HSTS Preload Eligibility
Check whether a Strict-Transport-Security header meets the preload-list criteria.
Overview
The HSTS Preload Eligibility checker parses a Strict-Transport-Security header value and reports whether it satisfies every requirement to be accepted into the Chromium HSTS preload list — a max-age of at least one year (31536000 seconds), includeSubDomains, the preload token, and the implication that you serve HTTPS on every subdomain.
Useful for security engineers and devops learning how to qualify for the HSTS preload list or how to fix HSTS header to be preload-eligible.
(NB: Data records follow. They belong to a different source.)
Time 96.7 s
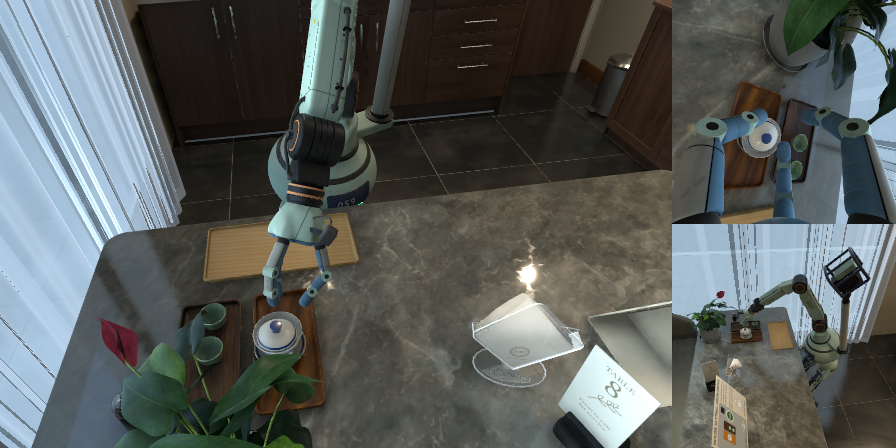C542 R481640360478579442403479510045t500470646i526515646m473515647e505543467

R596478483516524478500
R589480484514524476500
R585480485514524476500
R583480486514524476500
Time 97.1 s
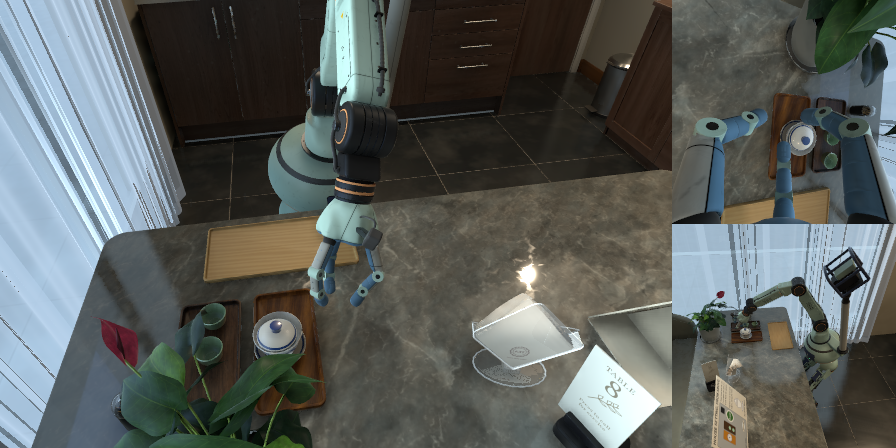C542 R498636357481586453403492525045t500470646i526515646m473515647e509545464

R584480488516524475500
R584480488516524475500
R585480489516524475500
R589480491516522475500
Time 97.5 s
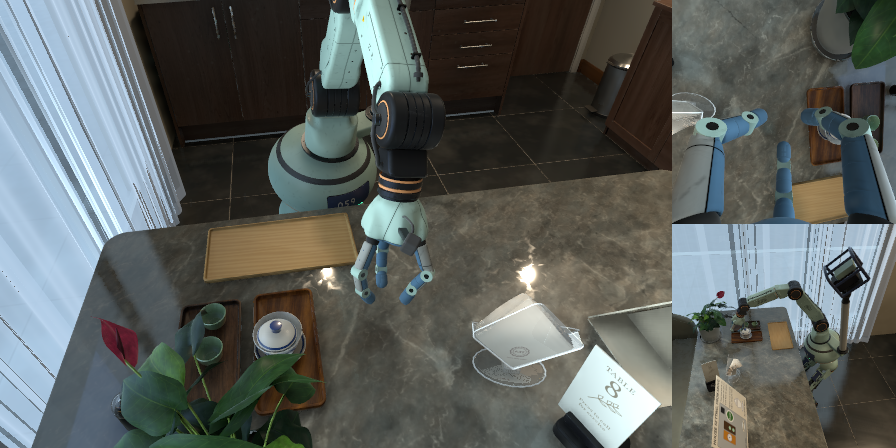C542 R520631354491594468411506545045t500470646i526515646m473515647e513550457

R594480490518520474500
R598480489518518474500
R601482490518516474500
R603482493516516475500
The preload list is shipped in every Chromium-based browser plus Firefox and Safari, so a properly preloaded domain is unattackable by SSL-stripping the very first visit.
How it works
RFC 6797 defines HSTS as a response header (Strict-Transport-Security) that pins a browser to HTTPS for the supplied max-age. Chromium's preload requirements layer extra constraints: max-age must be at least 31536000 seconds (1 year, with 2 years now recommended), the includeSubDomains directive must be present so wildcard certificates carry, and the preload token must be explicit to signal author consent.
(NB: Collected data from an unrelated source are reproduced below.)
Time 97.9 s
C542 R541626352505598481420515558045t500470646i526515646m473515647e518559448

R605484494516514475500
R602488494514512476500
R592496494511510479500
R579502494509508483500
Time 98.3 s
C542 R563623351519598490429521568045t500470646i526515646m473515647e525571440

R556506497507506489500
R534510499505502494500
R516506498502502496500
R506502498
The checker tokenises the header, normalises the directives, and reports each requirement as pass/fail with a remediation hint. It also flags directive order and unknown directives that the IETF spec ignores but proxies may mishandle.
Examples
max-age=63072000; includeSubDomains; preload→ all checks pass.max-age=86400; preload→ fails: max-age below 1 year, missingincludeSubDomains.max-age=31536000; includeSubDomains→ fails: missingpreloadtoken.max-age=31536000; preload; includeSubDomains;→ passes; trailing semicolon is tolerated.
FAQ
Is preload reversible?
Removal from the preload list takes months — clients only refresh from baked-in browser data on release cycles. Never preload until you are fully committed to HTTPS-only across every subdomain.
Do I need to submit my domain manually?
Yes. The header alone signals consent; you also submit at hstspreload.org for inclusion in Chromium's baked-in list.
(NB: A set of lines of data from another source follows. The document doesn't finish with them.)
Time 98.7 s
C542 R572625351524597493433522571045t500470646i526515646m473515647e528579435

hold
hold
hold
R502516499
What if a subdomain still uses HTTP?
That subdomain becomes unreachable for preloaded clients. Audit every subdomain (mail, api, dev) and confirm valid HTTPS before submitting.
Does HSTS protect the very first visit?
Only if your domain is preloaded. Without preload, the browser learns HSTS only after the first successful HTTPS response, leaving the first request vulnerable to stripping.